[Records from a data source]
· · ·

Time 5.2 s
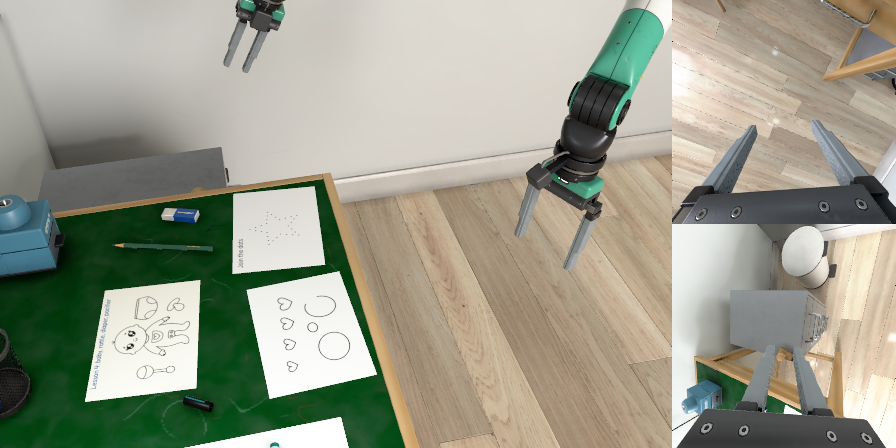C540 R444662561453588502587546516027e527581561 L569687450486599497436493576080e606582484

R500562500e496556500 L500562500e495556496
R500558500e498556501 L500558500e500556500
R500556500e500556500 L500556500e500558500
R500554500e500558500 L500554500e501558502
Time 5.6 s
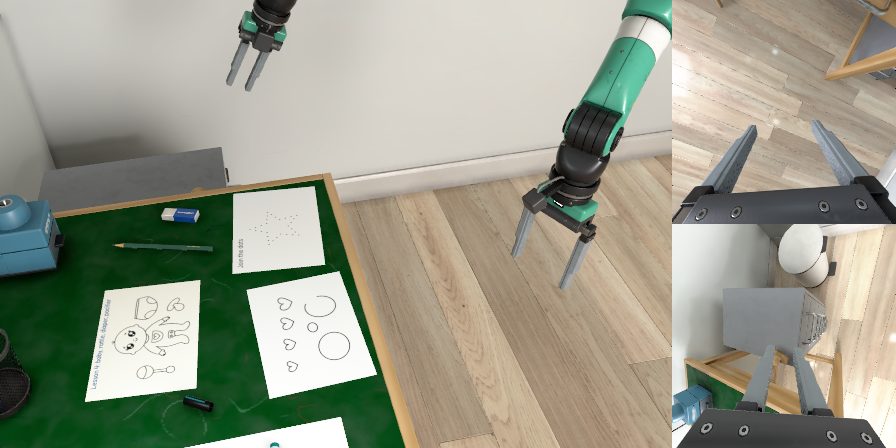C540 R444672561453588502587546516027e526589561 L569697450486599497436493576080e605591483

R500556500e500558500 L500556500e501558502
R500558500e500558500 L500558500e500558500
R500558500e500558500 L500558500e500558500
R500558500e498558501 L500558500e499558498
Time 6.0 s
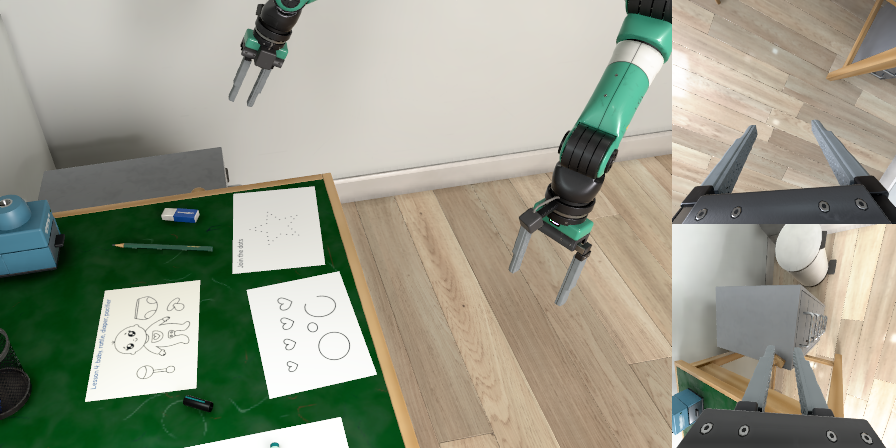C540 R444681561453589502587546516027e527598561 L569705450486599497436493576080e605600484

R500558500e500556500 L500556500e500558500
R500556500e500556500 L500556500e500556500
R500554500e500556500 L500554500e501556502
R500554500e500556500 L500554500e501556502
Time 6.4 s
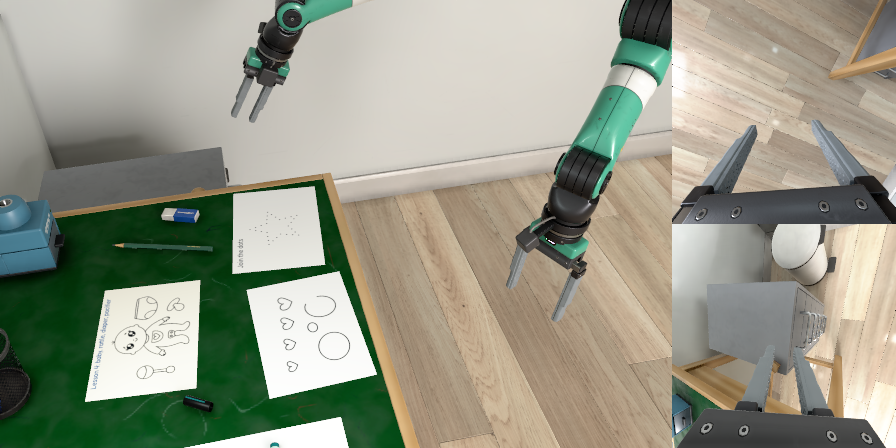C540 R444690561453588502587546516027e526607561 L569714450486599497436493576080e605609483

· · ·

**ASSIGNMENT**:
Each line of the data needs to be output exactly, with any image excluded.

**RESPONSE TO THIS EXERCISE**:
Time 5.2 s
C540 R444662561453588502587546516027e527581561 L569687450486599497436493576080e606582484

R500562500e496556500 L500562500e495556496
R500558500e498556501 L500558500e500556500
R500556500e500556500 L500556500e500558500
R500554500e500558500 L500554500e501558502
Time 5.6 s
C540 R444672561453588502587546516027e526589561 L569697450486599497436493576080e605591483

R500556500e500558500 L500556500e501558502
R500558500e500558500 L500558500e500558500
R500558500e500558500 L500558500e500558500
R500558500e498558501 L500558500e499558498
Time 6.0 s
C540 R444681561453589502587546516027e527598561 L569705450486599497436493576080e605600484

R500558500e500556500 L500556500e500558500
R500556500e500556500 L500556500e500556500
R500554500e500556500 L500554500e501556502
R500554500e500556500 L500554500e501556502
Time 6.4 s
C540 R444690561453588502587546516027e526607561 L569714450486599497436493576080e605609483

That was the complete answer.